Two freight trucks are traveling to the same destination, and each are traveling at a constant speed. Truck A is 187 miles away from its destination at 9 a.m., one hour after leaving from its origin, and is 99 miles away from the destination at 10:36 a.m. Truck B started traveling to its destination at 6:30 a.m. Truck B is 248 miles away at 8:30 a.m. and 155 miles away at 10 a.m. Analyze each situation to determine a function that finds the distance to the destination for each truck based on the time in hours after starting the trip from the origin to the destination. Then use the functions to determine which truck will arrive first to its destination.(4 points)
To determine the functions that represent the distance to the destination for each truck based on the time in hours after starting the trip, we can use the information provided.
For truck A, we know that at 9 a.m., one hour after leaving from its origin, it is 187 miles away from its destination. At 10:36 a.m., it is 99 miles away from the destination.
Let's define the function for truck A as D_A(t), where D_A(t) represents the distance to the destination for truck A at time t hours after starting the trip.
We can use the slope-intercept form of a linear equation to find the equation of the line passing through the points (1, 187) and (1.6, 99), where 1 represents one hour after starting the trip (9 a.m.) and 1.6 represents 1 hour and 36 minutes after starting the trip (10:36 a.m.).
The equation of the line can be written as:
D_A(t) = mt + b
where m represents the slope and b represents the y-intercept.

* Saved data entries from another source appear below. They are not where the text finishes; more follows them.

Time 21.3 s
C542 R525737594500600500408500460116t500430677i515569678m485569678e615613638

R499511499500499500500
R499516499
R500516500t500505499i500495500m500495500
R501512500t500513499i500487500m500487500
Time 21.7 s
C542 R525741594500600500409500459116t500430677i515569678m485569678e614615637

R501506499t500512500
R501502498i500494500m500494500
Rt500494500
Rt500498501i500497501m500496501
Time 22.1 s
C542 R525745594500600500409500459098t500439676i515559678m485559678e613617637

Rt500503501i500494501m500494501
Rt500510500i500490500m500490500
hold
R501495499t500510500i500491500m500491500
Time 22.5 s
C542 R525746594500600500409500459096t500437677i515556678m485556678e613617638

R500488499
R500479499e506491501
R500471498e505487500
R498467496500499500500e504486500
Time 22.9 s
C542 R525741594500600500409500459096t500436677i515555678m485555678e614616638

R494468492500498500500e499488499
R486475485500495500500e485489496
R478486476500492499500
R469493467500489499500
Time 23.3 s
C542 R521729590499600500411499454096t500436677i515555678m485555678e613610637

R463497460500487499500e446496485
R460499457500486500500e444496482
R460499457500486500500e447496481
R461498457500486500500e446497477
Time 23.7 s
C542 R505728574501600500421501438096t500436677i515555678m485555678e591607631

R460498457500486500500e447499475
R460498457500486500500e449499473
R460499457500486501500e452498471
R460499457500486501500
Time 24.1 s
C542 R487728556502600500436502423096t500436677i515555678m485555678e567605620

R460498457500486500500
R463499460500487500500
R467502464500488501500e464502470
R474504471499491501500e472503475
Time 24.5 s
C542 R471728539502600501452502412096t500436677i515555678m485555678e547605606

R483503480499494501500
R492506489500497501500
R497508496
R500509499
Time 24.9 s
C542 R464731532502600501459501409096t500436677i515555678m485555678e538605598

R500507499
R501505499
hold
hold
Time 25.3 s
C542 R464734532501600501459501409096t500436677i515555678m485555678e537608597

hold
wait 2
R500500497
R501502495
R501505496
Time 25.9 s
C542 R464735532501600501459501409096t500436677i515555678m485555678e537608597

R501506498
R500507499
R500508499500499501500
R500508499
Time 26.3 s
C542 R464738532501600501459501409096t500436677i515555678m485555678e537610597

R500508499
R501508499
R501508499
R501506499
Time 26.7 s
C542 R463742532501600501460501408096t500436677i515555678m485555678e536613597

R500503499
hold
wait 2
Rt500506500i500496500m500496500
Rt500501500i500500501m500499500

First, let's calculate the slope:
m = (99 - 187) / (1.6 - 1)
= -88 / 0.6
= -440 / 15
Now, let's substitute one of the points (1, 187) into the equation to calculate the y-intercept:
187 = (-440 / 15)(1) + b
Solving for b, we have:
b = 187 + (440 / 15)
= 1120 / 15 + 440 / 15
= 1560 / 15
= 104
Therefore, the function that represents the distance to the destination for truck A based on the time in hours after starting the trip is:
D_A(t) = (-440 / 15)t + 104
Now let's analyze truck B. We know that truck B started traveling to its destination at 6:30 a.m. At 8:30 a.m., it is 248 miles away, and at 10 a.m., it is 155 miles away.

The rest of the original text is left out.